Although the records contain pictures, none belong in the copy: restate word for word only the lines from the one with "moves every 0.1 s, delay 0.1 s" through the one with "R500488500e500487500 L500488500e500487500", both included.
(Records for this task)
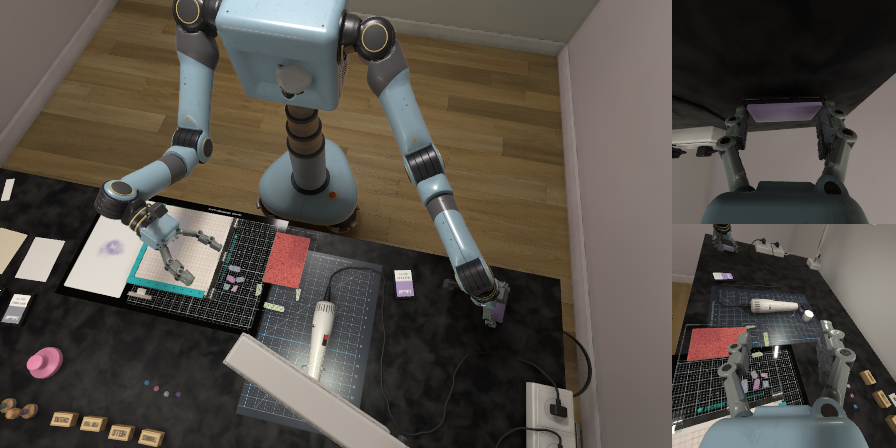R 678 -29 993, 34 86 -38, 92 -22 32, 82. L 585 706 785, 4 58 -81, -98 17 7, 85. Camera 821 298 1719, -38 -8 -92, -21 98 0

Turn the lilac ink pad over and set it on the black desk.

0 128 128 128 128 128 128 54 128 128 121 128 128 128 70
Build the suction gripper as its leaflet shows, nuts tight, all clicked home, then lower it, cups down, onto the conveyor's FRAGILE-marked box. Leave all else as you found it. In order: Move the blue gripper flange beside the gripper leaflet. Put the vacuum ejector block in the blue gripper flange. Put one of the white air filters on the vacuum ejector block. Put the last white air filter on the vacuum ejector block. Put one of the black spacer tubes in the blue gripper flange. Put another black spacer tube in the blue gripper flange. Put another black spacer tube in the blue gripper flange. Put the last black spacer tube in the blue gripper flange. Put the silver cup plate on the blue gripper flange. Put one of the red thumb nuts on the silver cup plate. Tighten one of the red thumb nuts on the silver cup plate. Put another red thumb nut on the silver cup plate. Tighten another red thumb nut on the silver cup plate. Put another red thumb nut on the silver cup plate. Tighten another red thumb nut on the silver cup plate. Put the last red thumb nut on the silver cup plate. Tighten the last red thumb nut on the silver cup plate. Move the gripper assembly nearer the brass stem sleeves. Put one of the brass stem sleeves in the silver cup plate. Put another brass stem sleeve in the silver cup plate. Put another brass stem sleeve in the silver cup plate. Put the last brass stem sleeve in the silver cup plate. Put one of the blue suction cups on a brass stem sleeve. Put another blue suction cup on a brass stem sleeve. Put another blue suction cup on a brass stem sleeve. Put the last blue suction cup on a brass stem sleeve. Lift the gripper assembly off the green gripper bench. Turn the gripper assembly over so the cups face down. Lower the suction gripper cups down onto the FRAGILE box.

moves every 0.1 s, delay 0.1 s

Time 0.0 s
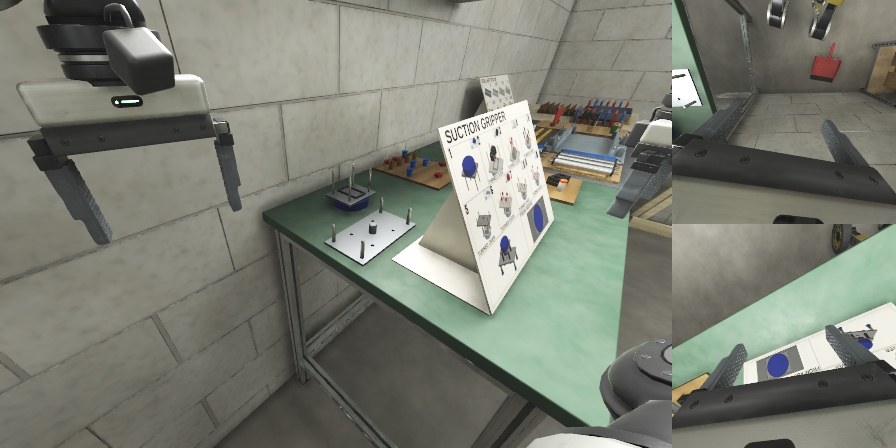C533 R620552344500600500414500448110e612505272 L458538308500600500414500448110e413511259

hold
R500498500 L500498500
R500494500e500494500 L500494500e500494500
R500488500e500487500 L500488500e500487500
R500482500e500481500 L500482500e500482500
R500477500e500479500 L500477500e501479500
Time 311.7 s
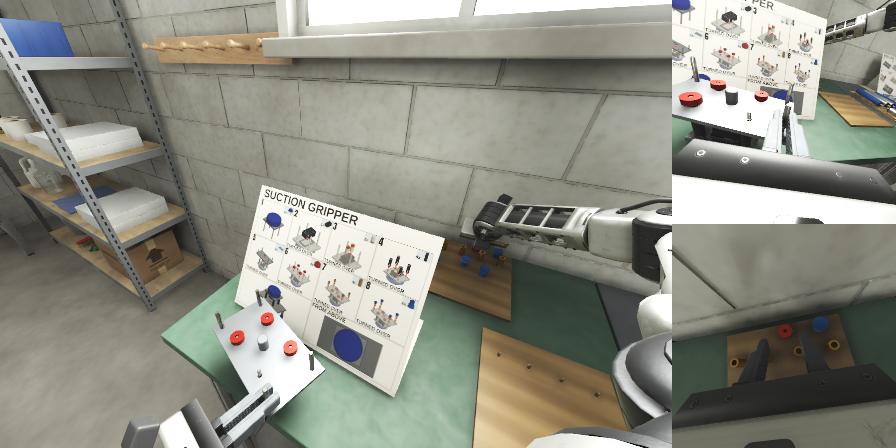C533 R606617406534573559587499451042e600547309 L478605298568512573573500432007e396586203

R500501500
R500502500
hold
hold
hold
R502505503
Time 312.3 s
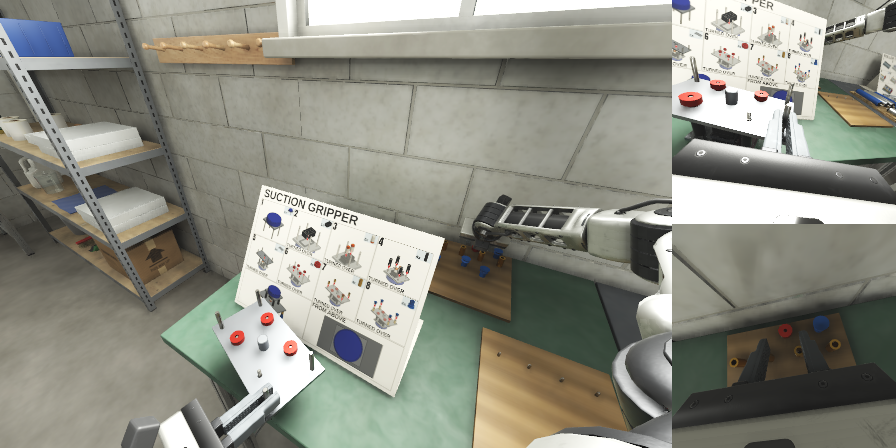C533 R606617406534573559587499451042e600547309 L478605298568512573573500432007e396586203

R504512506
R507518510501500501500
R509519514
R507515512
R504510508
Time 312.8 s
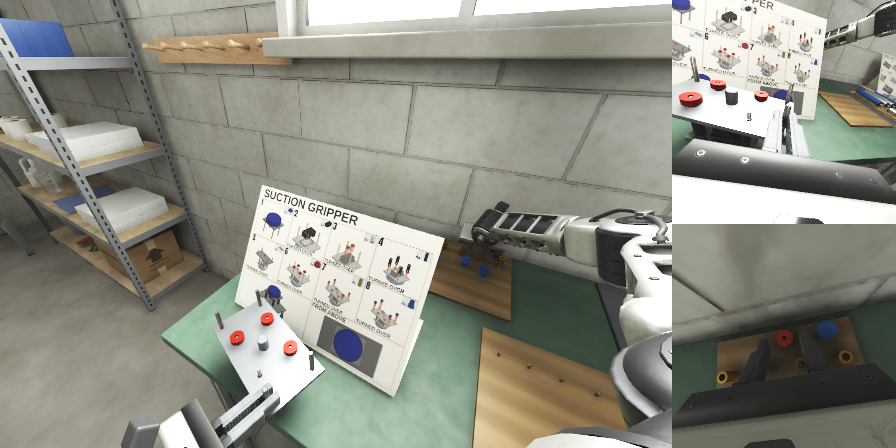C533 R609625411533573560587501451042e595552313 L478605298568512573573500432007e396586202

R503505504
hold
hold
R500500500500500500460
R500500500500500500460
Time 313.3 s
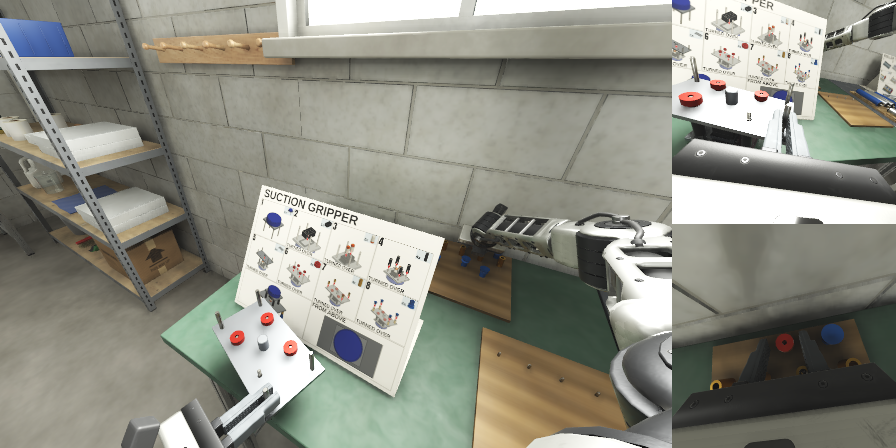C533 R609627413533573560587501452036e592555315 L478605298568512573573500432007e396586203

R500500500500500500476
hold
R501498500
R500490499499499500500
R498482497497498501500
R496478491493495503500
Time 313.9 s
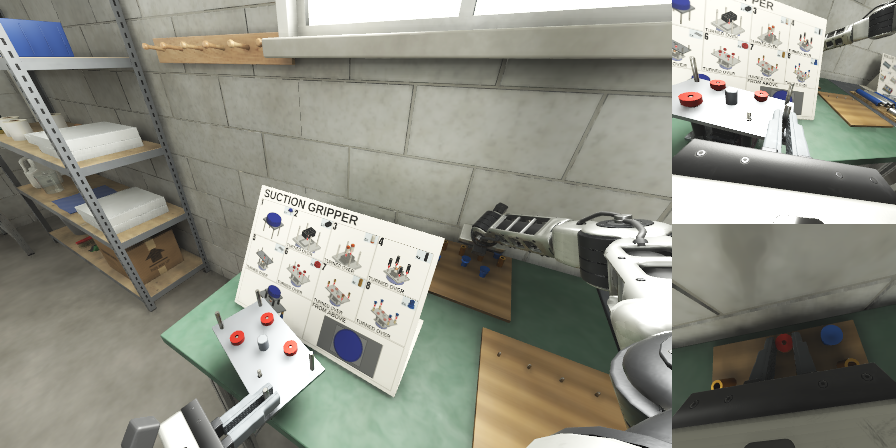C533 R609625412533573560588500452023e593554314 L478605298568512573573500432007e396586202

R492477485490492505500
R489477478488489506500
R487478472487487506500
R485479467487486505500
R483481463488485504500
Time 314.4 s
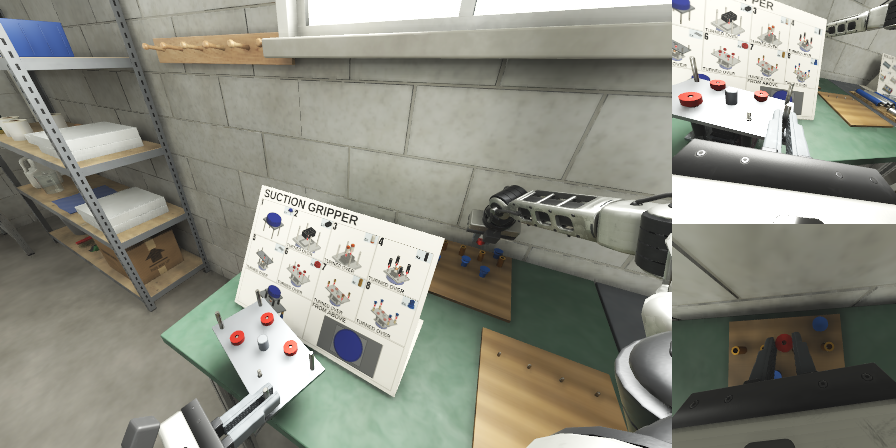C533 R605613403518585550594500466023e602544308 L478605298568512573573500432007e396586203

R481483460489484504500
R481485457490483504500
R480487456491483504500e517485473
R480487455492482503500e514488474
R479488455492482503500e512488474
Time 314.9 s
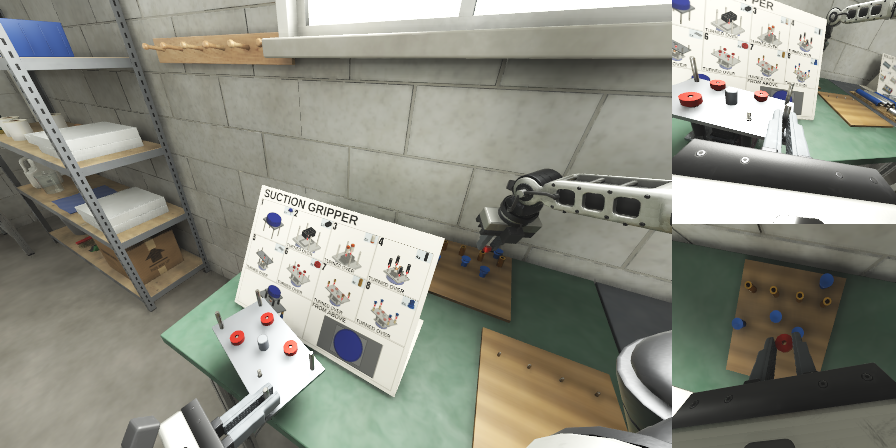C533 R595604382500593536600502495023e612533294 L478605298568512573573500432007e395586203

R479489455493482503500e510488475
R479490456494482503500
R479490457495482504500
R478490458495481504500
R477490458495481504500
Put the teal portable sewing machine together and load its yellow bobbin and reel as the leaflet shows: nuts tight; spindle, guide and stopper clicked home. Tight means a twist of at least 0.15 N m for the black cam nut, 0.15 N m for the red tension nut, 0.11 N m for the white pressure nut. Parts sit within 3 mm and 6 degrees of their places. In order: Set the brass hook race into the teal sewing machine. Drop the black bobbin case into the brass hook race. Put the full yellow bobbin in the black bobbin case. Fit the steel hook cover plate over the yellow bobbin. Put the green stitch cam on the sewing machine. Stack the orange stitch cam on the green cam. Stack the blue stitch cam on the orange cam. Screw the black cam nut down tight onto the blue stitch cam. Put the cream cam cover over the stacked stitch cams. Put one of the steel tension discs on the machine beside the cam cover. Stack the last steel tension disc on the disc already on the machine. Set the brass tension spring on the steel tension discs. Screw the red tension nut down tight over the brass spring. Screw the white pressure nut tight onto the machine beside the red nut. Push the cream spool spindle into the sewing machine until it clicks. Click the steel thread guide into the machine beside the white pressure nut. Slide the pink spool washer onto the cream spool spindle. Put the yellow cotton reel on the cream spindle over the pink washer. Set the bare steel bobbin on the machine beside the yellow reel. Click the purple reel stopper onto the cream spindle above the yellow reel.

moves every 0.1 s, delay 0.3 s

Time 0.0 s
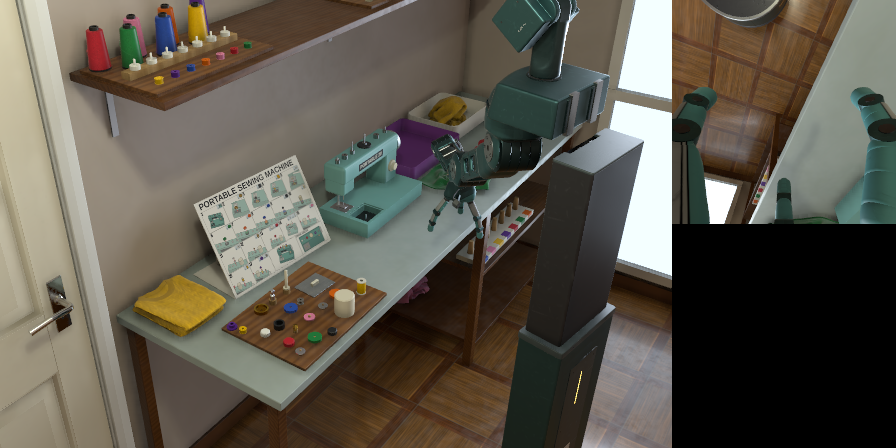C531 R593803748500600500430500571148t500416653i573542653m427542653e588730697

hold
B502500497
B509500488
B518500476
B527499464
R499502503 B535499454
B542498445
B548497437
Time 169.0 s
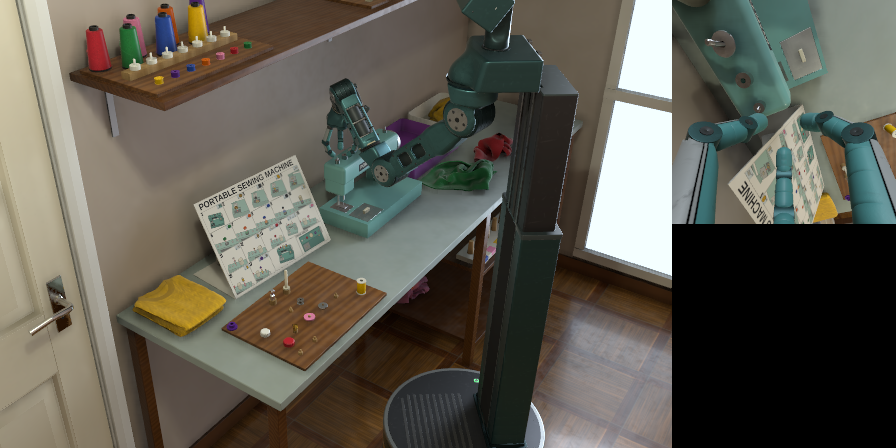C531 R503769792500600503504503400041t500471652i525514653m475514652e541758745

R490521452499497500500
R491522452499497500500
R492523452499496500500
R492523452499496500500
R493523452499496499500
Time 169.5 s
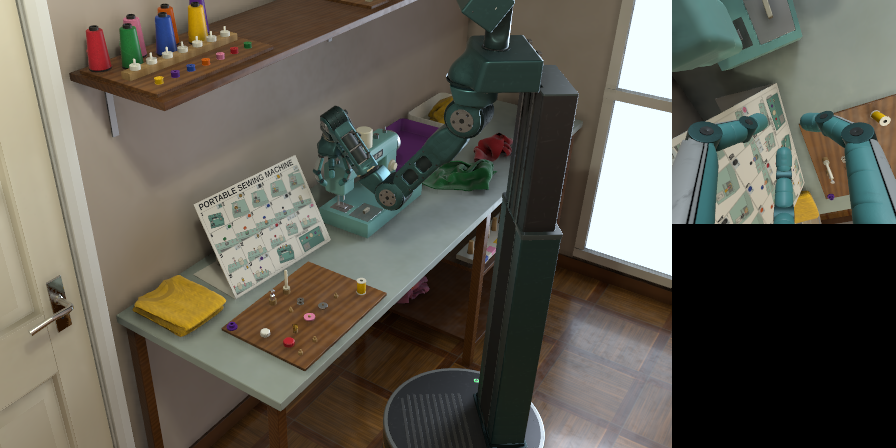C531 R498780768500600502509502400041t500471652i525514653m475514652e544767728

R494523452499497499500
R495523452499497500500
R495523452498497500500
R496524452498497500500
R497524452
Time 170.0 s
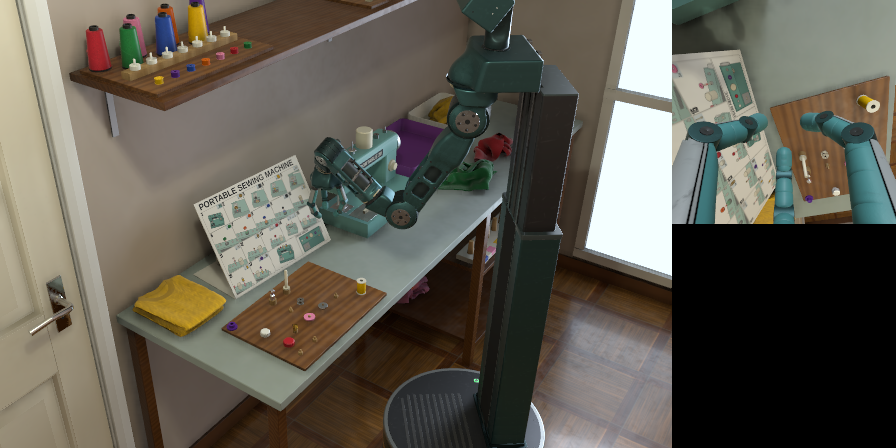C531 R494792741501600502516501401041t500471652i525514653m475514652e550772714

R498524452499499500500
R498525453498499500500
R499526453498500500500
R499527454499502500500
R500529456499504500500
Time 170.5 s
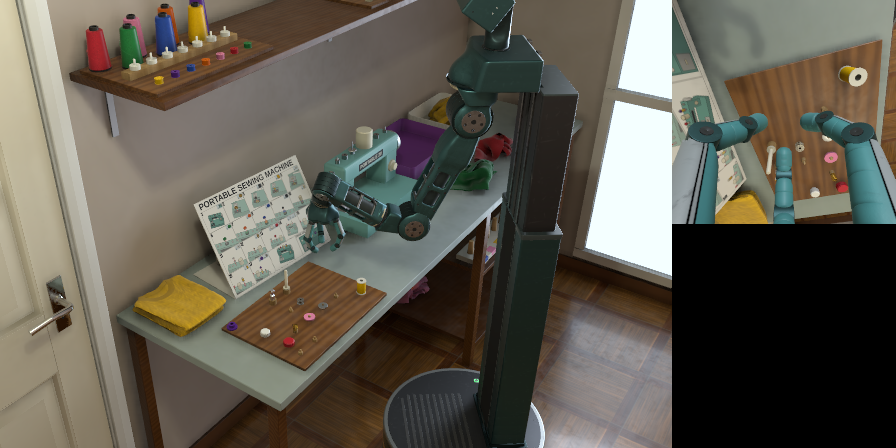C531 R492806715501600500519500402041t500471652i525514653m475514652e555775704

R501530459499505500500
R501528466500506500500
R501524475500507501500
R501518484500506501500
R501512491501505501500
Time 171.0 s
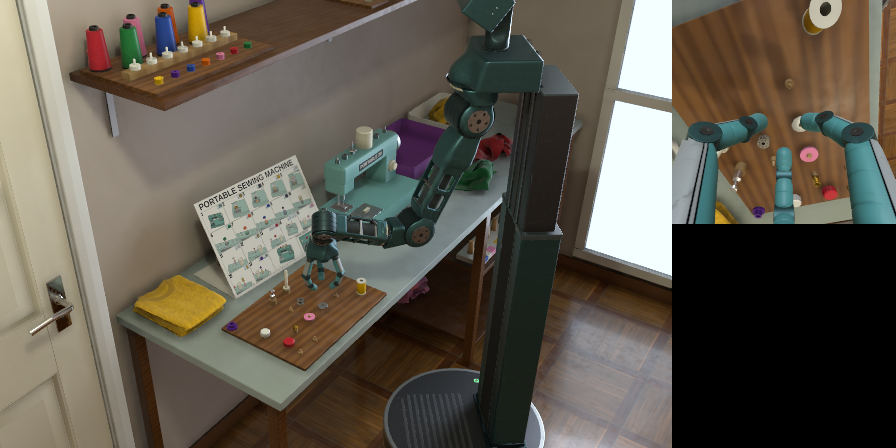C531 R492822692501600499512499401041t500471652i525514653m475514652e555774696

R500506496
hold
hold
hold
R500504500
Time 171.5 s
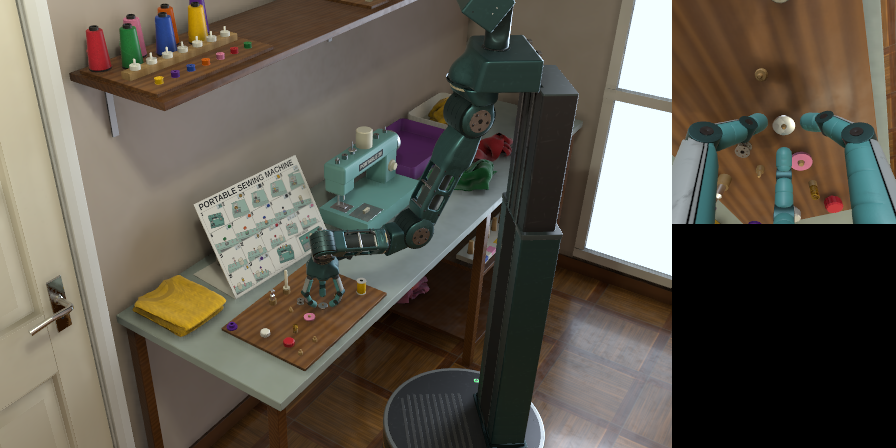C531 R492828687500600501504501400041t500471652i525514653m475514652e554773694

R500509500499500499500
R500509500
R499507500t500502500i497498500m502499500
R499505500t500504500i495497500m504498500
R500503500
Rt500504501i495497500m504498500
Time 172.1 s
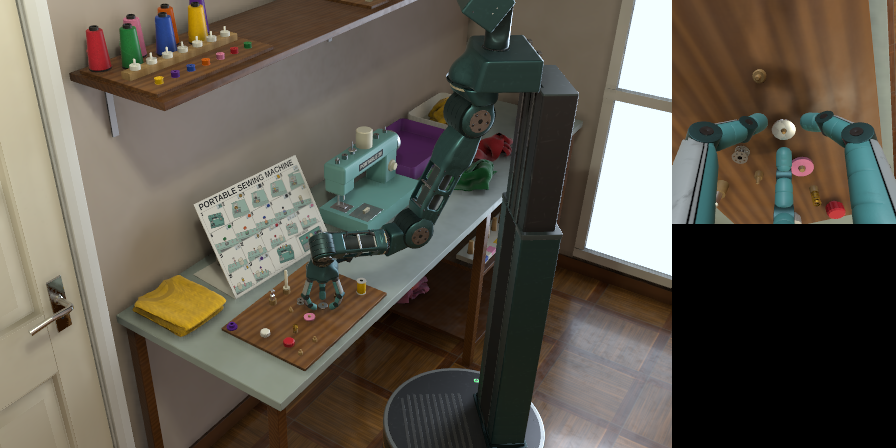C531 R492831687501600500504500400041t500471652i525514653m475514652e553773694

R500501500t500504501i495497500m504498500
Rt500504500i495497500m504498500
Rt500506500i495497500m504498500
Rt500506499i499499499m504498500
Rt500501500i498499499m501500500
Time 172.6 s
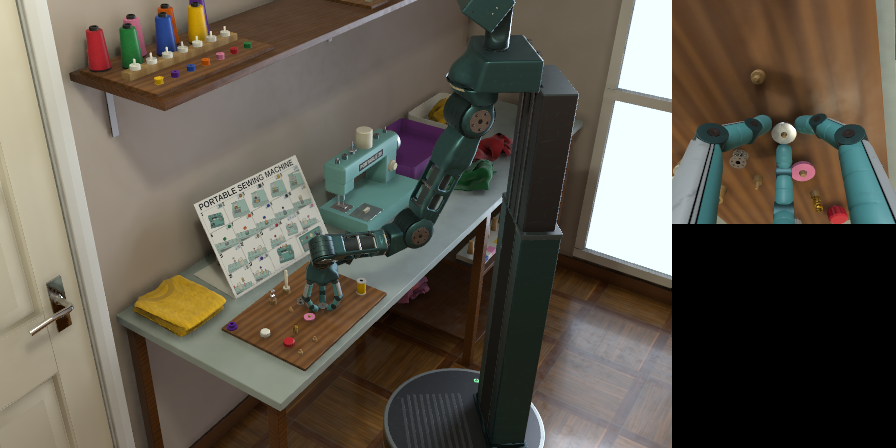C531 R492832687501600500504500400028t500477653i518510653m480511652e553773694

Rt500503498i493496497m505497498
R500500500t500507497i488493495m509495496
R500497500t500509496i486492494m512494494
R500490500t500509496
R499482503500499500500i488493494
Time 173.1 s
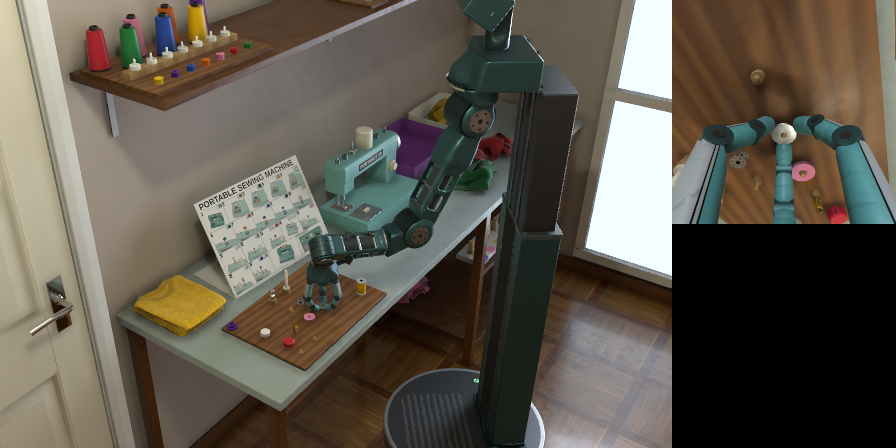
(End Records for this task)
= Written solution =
moves every 0.1 s, delay 0.1 s

Time 0.0 s
C533 R620552344500600500414500448110e612505272 L458538308500600500414500448110e413511259

hold
R500498500 L500498500
R500494500e500494500 L500494500e500494500
R500488500e500487500 L500488500e500487500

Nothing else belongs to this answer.